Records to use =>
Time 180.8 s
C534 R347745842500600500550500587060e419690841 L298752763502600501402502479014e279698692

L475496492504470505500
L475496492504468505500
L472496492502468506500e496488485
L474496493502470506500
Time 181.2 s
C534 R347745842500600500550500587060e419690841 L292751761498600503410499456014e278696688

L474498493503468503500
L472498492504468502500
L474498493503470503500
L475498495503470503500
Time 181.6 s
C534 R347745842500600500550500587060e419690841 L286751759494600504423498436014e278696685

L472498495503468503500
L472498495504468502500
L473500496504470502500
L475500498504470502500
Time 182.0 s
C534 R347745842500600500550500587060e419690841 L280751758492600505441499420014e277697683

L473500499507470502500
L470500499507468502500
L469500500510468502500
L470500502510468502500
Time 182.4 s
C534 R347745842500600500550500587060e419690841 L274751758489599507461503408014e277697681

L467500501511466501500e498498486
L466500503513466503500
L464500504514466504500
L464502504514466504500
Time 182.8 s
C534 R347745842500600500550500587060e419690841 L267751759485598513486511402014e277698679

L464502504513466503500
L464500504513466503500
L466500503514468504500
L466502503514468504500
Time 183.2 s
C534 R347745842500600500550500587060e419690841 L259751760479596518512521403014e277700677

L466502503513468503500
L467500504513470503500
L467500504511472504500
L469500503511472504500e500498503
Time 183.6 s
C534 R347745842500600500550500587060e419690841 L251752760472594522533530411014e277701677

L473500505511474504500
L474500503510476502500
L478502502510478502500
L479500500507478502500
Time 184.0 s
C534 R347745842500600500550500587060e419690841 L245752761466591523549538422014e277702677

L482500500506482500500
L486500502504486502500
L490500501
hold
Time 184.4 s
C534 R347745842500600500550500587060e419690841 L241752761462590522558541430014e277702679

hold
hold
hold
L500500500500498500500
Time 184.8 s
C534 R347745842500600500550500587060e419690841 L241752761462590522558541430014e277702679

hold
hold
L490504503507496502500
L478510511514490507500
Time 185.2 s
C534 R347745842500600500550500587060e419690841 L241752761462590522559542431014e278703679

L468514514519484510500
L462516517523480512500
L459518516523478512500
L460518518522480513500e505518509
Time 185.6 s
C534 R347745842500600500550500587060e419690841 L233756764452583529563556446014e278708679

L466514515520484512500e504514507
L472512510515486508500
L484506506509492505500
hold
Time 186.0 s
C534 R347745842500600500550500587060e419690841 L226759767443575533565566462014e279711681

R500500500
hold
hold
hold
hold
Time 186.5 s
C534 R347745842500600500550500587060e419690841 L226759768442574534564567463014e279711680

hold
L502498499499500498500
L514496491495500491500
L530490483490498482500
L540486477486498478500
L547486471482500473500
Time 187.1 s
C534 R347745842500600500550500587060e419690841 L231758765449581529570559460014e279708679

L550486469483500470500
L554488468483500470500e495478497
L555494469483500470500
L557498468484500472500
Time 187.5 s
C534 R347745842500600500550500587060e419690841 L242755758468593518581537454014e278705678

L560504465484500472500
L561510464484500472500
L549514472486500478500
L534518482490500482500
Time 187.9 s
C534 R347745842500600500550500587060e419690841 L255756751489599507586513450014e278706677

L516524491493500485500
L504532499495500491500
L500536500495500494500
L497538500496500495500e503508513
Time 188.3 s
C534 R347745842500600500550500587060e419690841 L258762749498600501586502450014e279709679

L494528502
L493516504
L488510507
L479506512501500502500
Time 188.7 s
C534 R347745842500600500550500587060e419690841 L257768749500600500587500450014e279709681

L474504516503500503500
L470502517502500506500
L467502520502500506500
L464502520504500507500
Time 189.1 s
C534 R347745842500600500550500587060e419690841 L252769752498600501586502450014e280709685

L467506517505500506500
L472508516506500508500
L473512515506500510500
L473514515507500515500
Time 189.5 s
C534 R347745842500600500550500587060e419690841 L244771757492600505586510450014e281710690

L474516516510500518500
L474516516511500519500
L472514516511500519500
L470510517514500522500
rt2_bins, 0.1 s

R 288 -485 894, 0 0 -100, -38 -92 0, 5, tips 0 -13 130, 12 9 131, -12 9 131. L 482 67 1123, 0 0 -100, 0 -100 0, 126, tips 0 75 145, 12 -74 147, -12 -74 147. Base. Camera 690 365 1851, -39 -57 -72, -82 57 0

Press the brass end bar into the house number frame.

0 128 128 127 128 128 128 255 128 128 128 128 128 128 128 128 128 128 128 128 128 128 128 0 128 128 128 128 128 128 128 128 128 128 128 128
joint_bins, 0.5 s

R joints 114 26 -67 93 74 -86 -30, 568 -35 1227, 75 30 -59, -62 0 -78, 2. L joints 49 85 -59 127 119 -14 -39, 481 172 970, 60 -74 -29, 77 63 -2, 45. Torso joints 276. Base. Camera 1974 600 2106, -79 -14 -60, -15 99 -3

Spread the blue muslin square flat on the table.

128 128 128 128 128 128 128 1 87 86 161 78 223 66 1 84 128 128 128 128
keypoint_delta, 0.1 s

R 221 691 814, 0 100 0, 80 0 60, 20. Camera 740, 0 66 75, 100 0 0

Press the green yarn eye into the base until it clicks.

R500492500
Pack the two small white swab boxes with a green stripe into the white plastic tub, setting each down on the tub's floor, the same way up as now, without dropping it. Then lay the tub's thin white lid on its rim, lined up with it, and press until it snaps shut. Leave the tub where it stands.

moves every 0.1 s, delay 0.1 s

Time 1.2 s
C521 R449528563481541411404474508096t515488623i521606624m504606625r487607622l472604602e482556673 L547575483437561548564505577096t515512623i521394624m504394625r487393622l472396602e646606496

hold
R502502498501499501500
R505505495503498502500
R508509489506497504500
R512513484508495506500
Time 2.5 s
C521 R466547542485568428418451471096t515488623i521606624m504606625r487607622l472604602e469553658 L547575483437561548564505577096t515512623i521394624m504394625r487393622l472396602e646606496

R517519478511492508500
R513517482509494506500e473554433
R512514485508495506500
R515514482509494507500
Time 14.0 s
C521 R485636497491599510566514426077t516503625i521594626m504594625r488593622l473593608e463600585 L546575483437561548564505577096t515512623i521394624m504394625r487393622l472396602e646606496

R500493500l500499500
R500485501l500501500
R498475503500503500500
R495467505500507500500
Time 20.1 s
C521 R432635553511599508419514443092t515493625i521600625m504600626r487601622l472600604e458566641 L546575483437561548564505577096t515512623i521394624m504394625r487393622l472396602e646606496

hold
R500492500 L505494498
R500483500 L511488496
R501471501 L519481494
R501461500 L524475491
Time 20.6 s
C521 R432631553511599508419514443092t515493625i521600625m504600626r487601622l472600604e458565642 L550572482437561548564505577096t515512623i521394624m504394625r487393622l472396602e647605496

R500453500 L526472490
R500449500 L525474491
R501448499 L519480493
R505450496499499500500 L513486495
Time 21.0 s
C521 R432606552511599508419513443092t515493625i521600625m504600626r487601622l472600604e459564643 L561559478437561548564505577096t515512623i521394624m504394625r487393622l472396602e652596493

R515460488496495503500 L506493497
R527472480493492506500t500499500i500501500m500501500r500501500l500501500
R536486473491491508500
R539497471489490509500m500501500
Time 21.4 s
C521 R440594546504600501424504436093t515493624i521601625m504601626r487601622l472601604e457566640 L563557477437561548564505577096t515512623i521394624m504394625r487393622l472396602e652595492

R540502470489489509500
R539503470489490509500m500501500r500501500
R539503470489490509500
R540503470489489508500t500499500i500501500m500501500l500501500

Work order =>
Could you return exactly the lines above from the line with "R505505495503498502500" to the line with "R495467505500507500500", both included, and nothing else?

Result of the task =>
R505505495503498502500
R508509489506497504500
R512513484508495506500
Time 2.5 s
C521 R466547542485568428418451471096t515488623i521606624m504606625r487607622l472604602e469553658 L547575483437561548564505577096t515512623i521394624m504394625r487393622l472396602e646606496

R517519478511492508500
R513517482509494506500e473554433
R512514485508495506500
R515514482509494507500
Time 14.0 s
C521 R485636497491599510566514426077t516503625i521594626m504594625r488593622l473593608e463600585 L546575483437561548564505577096t515512623i521394624m504394625r487393622l472396602e646606496

R500493500l500499500
R500485501l500501500
R498475503500503500500
R495467505500507500500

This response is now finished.